Of course, it wasn’t all that simple. It took us five years to earn our B.A. degree in Alanis Morissette routing mechanics, another year to complete our thesis on The Juliana Theory, thus earning a masters for our studies of the effects of malt beverages upon the mating habits of roadies, soundmen and drummers. And finally, our PhD in Iggy Pop Psychology, otherwise known as razors, rants and rage. Ah, those were the days.

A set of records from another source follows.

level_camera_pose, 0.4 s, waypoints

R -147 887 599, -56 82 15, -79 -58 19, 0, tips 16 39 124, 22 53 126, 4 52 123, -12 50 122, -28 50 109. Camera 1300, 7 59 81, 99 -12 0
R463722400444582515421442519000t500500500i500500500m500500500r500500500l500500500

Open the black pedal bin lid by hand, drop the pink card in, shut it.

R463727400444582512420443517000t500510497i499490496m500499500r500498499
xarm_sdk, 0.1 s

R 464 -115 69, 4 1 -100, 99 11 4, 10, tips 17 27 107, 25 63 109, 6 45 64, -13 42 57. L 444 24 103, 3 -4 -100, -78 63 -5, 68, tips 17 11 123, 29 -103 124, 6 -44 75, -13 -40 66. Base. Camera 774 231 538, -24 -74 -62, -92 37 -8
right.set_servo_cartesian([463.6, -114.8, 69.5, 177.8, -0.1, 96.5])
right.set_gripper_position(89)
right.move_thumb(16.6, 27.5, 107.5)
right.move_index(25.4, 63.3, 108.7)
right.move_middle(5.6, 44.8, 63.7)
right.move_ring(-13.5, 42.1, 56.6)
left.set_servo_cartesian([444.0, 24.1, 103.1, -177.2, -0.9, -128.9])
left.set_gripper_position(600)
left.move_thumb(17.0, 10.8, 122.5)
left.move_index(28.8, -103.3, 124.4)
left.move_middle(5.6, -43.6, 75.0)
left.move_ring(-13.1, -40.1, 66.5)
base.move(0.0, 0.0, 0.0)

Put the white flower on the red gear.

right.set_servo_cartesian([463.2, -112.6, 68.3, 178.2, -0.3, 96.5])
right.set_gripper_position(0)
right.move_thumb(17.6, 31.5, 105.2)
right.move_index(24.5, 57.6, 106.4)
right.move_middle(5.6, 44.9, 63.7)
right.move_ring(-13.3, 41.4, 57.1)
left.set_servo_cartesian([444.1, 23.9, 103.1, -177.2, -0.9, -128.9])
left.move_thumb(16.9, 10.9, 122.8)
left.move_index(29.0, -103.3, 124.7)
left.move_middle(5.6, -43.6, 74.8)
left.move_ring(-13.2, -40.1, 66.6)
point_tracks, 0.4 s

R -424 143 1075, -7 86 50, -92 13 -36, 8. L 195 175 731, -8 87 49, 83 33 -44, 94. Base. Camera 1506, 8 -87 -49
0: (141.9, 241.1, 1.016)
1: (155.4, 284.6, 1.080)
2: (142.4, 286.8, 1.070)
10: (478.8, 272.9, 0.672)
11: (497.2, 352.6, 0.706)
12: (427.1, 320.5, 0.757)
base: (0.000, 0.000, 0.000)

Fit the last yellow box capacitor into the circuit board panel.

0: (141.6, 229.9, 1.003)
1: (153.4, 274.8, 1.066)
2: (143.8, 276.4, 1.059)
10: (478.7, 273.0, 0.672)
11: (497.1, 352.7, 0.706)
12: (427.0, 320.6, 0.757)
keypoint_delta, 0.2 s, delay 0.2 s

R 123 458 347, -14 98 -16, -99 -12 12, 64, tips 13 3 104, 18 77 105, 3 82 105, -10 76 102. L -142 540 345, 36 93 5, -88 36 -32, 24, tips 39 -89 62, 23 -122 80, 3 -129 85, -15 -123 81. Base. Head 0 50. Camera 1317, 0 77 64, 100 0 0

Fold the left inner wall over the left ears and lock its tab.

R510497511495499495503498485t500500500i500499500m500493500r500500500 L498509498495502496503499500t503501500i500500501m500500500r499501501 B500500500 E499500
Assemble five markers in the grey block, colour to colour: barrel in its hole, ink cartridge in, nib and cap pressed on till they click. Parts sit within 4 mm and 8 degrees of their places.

But those days are behind us and our future is just around the corner. In the meantime we’ll continue to process the schedules for acts like Jennifer Nettles, California Guitar Trio and Tom Tom Club. And at the end of the day, when we take off our shoes, slip out of our pants and remove our truss, we won’t let our thoughts dwell on what might have been. Sure, we could have been a doctor. We could have been a lawyer. We could have spent our days healing the sick or plea bargaining for dangerous criminals. Yes, we could have done all of that, but it wouldn’t be the same as slamming in date, city and venue for the
So, let the doctors doctor and the shysters shyst. Let them have their country clubs, their BMWs, their SUVs, their private wine cellars, their Malibu beach bungalows, their mansions in The Hamptons, their stock options, their private planes and their yachts. We have the dates for Bluedogs, BR549 and Winger. Could one ask for anything more?